On Sat, Oct 15, 2011 at 12:04 AM, Nick Coghlan <ncoghlan at gmail.com> wrote:
> On Sat, Oct 15, 2011 at 5:52 AM, Alexander Belopolsky
> <alexander.belopolsky at gmail.com> wrote:
>> On Fri, Oct 14, 2011 at 1:23 PM, Guido van Rossum <guido at python.org> wrote:
>> ..
>>> - add read-only attributes .start, .step, .stop
>>> - add slicing such that it normalizes .stop to .start + the right
>>> multiple of .step
>>> - add __eq__ and __hash__ which compare by .start, .step, .stop
>> -1
>> I did not see a clear statement of a use-case for any of these
>> features.  I could imagine convenience of __eq__ for those used to
>> range() returning a list, but comparing by .start, .step, .stop would
>> destroy this convenience.  If you need an object with .start, .step,
>> .stop, we already have the slice object.  NumPy has some functionality
>> to create a regular sequence from a slice object.  I don't see why
>> someone would need a __hash__.  If you want to key some values by
>> ranges, just use 3-tuples instead.
> The key point here is that you can *already* invoke '==' and 'hash()'
> on 3.x ranges - they just have useless identity based semantics.

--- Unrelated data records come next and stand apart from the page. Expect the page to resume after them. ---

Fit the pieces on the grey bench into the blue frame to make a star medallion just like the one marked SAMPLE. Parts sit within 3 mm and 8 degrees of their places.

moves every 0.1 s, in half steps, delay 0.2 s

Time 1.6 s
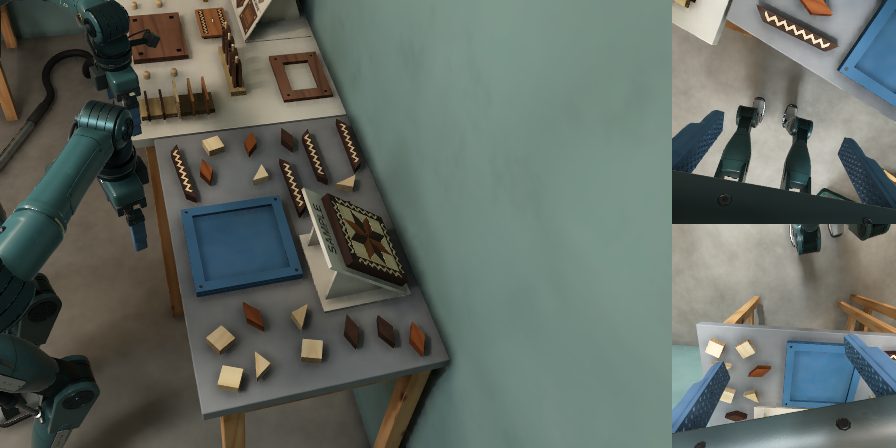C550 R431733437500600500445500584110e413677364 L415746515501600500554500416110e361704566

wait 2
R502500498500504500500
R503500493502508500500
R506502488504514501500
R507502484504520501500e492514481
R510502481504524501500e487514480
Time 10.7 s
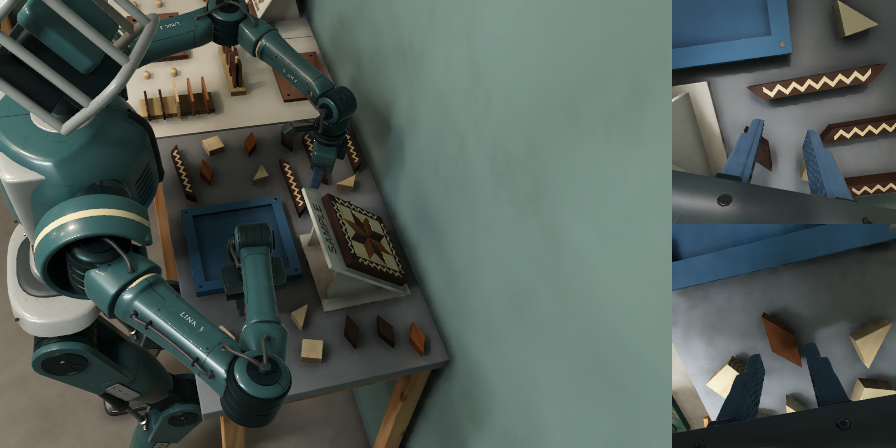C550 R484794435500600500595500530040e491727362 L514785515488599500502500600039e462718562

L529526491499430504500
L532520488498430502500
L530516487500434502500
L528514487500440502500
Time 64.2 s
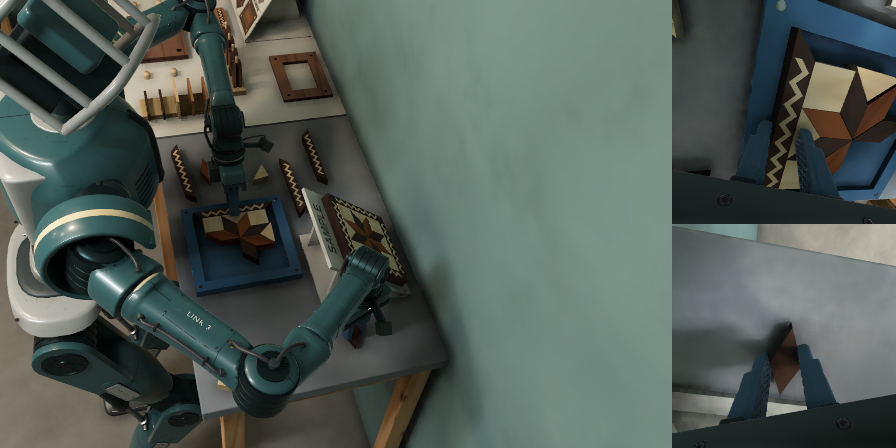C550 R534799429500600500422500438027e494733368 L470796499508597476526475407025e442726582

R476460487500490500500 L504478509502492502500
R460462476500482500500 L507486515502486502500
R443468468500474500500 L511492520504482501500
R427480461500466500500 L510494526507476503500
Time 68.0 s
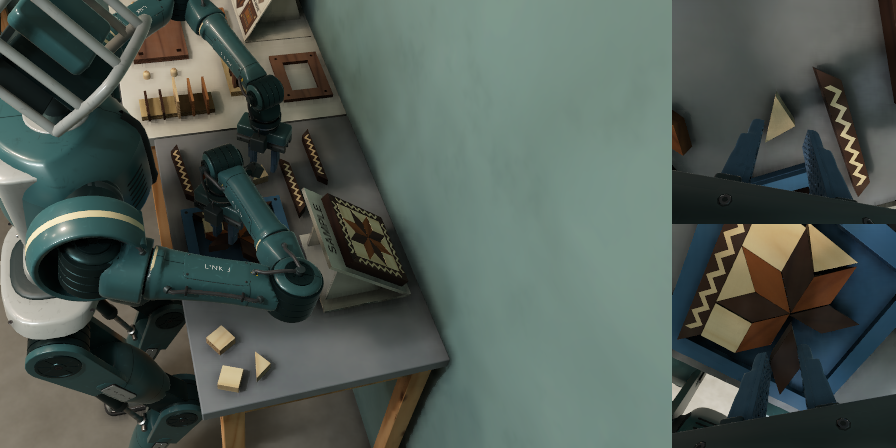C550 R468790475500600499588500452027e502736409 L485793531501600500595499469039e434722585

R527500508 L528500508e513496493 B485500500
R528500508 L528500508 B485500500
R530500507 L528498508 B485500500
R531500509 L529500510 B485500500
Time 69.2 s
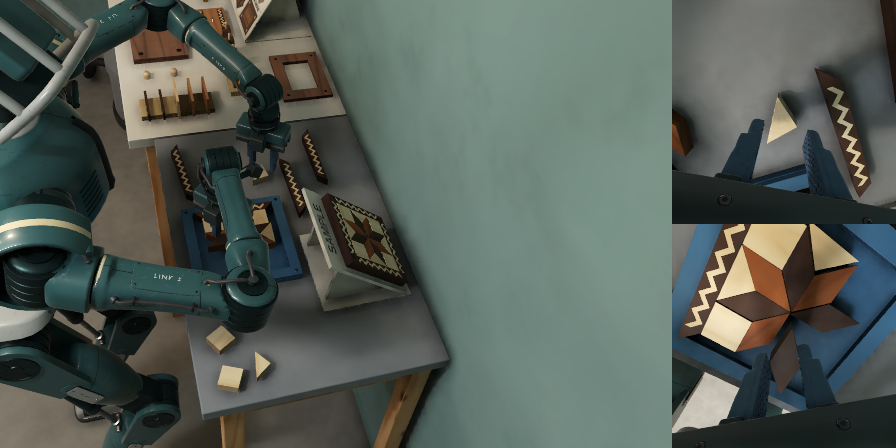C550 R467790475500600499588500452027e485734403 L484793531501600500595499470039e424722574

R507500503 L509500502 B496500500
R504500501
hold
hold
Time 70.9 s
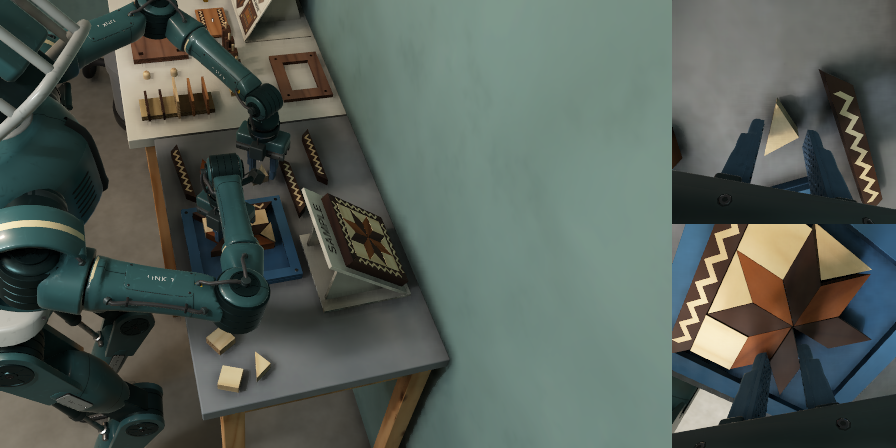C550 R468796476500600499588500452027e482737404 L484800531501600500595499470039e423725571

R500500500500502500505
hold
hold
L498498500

The
> proposal is merely to make the semantics less pointless for something
> you can already do.
> It's also a potential step in the ongoing evolution of ranges towards
> being more like an optimised tuple of integers (but see my final
> comment to Guido below).
> The question is how to define the equivalence classes. There are 3
> possible sets of equivalence classes available. In order of increasing
> size, they are:
> 1. Identity based (status quo): each range object is equal only to itself
> 2. Definition based: range objects are equal if their start, stop and
> step values are equal
> 3. Behaviour based: range objects are equal if they produce the same
> sequence of values when iterated over
> Definitions 2 and 3 produce identical equivalence classes for all
> non-empty sequences with a step value of 1 (or -1). They only diverge
> when the sequence is empty or the magnitude of the step value exceeds
> 1.
> Under definition 3, all empty ranges form an equivalence class, so
> "range(1, 1) == range(2, 2)", just like "(0, 1, 2)[1:1] == (0, 1,
> 2)[2:2]". Under definition 2, the start/stop/step values matter.
> Under definition 3, all ranges that produces the same output (e.g.
> just their start value) form an equivalence class, so "range(1, 2, 2)
> == range(1, 0, -2)" just like "(0, 1, 2)[1:2:2] == (0, 1, 2)[1:0:-2]".
> As with empty ranges, under definition 2, the start/stop/step values
> matter.
> I'll note that under definition 3 (but with start/stop/step exposed),
> it is easy and intuitive to implement definition 2 semantics:
> "lhs.start, lhs,stop, lhs.step == rhs.start, rhs.stop, rhs.step"
> By contrast, under definition 2, implementing definition 3 requires
> the same contortions as it does now: "len(lhs) == len(rhs) and
> lhs[0:1] == rhs[0:1] and lhs[-1:] == rhs[-1:]"
> Guido, I know you wanted to kill this discussion by declaring that
> definition 2 was the way to go, but I *like* the fact that we've been
> moving towards a "memory efficient tuple of regularly spaced integers"
> interaction model for 3.x range objects, and comparison semantics
> based on exact start/stop/step values would be a definitive break from
> that model.

Ok, you've convinced me on range() equality. If I want to compare the
start/stop/step triple I can just extract those values and compare

I remember in the past thinking about unifying slice() and range() and
I couldn't do it. I still can't. I think they should remain separate.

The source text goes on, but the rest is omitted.